Selon une source militaire, les combats ont eu lieu en milieu de semaine dernière. Quelques jours auparavant, des militaires russes sont arrivés dans la région pour coordonner l’artillerie syrienne et former les Syriens à leur utilisation. Dans la nuit du 23 mai, une attaque violente, par des forces extrêmement bien formées, a duré plus d’une heure. 43 extrémistes ont été tués et plusieurs véhicules militaires détruits. La Russie enquête pour savoir ce qui s’est passé et qui est intervenu. En dehors de l’état islamique, il semblerait que des membres de l’Armée libre syrienne (dont les accointances avec Al Nosra sont depuis longtemps révélées) soient présents sur la base américaine d’al-Tanaf et formés avec d’autres groupes de « l’opposition modérée » par la coalition américaine. Sauf que ces groupes « d’opposition » ne se battent manifestement pas contre les groupes radicaux, mais avec les groupes radicaux contre l’armée syrienne régulière et ceux qui la soutiennent. Nous sommes assez loin de la lutte contre le terrorisme.

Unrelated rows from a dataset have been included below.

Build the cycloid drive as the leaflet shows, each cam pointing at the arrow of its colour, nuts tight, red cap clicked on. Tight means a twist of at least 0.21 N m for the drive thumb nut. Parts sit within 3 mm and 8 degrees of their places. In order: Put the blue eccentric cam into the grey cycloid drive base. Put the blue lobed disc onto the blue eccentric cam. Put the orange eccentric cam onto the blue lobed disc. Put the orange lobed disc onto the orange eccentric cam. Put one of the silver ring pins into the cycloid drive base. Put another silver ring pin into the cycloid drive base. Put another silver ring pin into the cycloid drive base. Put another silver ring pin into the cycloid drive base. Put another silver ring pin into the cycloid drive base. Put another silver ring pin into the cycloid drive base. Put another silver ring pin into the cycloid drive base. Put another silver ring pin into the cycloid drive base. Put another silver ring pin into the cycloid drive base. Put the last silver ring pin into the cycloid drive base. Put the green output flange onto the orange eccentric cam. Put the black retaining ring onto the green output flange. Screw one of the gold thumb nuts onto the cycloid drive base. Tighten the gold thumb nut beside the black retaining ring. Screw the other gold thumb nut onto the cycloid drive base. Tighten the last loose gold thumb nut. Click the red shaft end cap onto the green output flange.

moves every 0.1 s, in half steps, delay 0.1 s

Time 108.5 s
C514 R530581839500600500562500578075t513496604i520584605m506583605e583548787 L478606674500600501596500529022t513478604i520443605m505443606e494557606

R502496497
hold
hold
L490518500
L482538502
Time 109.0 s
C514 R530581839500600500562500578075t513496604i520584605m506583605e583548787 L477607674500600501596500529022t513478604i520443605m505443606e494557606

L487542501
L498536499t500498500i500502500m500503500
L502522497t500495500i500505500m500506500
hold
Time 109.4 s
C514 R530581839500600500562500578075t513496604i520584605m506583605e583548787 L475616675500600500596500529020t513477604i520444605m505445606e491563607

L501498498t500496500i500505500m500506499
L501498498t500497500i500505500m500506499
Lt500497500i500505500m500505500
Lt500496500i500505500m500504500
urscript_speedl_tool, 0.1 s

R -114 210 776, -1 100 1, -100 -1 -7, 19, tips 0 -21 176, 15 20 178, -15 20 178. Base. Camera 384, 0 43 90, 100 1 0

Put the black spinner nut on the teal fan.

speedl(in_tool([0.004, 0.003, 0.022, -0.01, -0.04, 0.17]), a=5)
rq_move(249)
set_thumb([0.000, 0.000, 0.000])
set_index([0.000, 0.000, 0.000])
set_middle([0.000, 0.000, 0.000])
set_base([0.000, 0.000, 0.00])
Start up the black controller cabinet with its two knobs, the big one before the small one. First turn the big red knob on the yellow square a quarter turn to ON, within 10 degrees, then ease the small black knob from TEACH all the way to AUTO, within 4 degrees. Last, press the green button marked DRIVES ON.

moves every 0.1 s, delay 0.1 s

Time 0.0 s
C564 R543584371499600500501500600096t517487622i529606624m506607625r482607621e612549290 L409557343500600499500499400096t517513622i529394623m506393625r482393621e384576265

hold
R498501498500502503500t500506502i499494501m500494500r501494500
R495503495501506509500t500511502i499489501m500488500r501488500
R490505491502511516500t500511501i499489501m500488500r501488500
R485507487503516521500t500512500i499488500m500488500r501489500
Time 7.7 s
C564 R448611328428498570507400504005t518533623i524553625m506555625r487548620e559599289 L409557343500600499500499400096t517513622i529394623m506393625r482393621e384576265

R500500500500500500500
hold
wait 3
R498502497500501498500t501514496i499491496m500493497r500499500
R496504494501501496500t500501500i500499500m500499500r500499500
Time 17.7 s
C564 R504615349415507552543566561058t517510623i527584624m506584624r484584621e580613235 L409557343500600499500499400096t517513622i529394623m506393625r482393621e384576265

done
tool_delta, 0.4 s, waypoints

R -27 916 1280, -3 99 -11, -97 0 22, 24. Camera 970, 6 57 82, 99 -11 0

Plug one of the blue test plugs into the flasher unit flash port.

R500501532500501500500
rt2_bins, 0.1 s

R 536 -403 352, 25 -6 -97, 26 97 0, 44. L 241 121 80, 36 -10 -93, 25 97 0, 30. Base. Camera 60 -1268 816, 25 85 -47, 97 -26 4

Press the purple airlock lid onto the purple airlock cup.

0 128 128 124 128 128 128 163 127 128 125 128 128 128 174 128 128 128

S’il s’agit bien de défendre bec et ongles une région riche et stratégique, que les Etats-Unis n’ont absolument ni l’intention, ni l’intérêt de rendre à la Syrie, cette attaque montre que finalement cette « coalition démocratique » est prête à aller très loin, voire attaquer les militaires russes sur place, soit directement, soit en lançant des groupes plus ou moins officiellement radicalisés.